En El oro y el fango, esta semana Juan Puchades reflexiona sobre el final de los conciertos veraniegos financiados por instituciones públicas. Un modelo que se desarrolló durante tres décadas.

 

 

Una sección de JUAN PUCHADES.
Ilustración: BORJA CUÉLLAR.

 

 

El próximo no será un verano caliente, probablemente resultará árido. Por lo menos en lo musical. Si el pasado marcó el fin de un modelo que se impuso desde finales de los años setenta, con la llegada de las instituciones democráticas, este será el primero de la nueva era. Se acabaron los conciertos pagados por ayuntamientos, diputaciones o comunidades autónomas. Las arcas públicas están vacías y no hay dinero para la cultura, y menos para la contratación de figuras más o menos relevantes del pop y el rock.
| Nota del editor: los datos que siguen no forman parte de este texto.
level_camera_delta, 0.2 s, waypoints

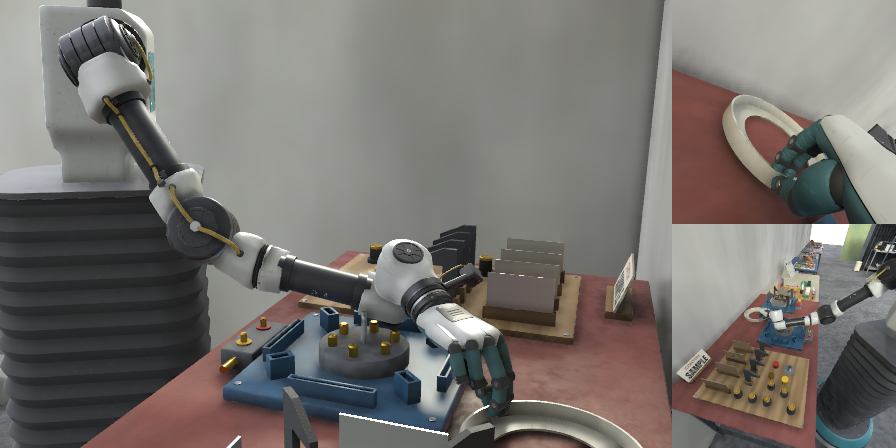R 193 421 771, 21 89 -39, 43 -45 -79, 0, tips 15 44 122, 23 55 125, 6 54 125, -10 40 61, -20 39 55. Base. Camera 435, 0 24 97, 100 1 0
Los músicos tendrán que buscarse la vida de otro modo.

Conviene recordar que el modelo veraniego español tenía mucho de caso excepcional. Durante los años cincuenta, sesenta y setenta, los conciertos de verano, los de fiesta mayor (de ellos hablamos), los organizaban peñas, agrupaciones o empresarios privados que se jugaban su dinero aprovechando fiestas patronales, de tal manera que en cualquier pueblo lo habitual era que actuaran orquestas de bajo presupuesto y, excepcionalmente, alguna estrella, una en todo el verano, en todo el año. Tras la muerte del dictador, los ayuntamientos (principalmente los de izquierda) comenzaron a apostar por la música en directo, convirtiéndose ellos mismos en contratistas, de ese modo proliferaron las orquestas de cierto renombre y empezaron a dejarse ver por esos pueblos de dios viejas estrellas del pop y los primeros grupos de rock protagonistas del recambio generacional de finales de los setenta. La canción ‘Rock and roll en la plaza del pueblo’, de Tequila, fija bien ese instante histórico en el que el rock tomaba las calles.

Desde 1982, tras el Mundial de Fútbol y la explosión de la Movida, no hubo ciudad grande, pequeña o ínfima que no se lanzara a amenizar fiestas mayores con lo más moderno o colorista del momento. Así, los grupos más vendedores pasaron a ser piezas cotizadas que, con razón (el negocio es el negocio), jugaban a inflar cachés con la excusa de «si me quieres, te va a costar una buena pasta; pero eso te asegura que esté en tu pueblo y no en el de al lado». Estaba comenzando el disparate. Pero un disparate que llenó muchos bolsillos (de cantantes, músicos, técnicos, mánagers e intermediarios varios: agentes de zona, empresas de infraestructuras, de sonido e iluminación) y que dio pie a la creación de decenas de negocios vinculados con los conciertos y cientos de puestos de trabajo indirectos.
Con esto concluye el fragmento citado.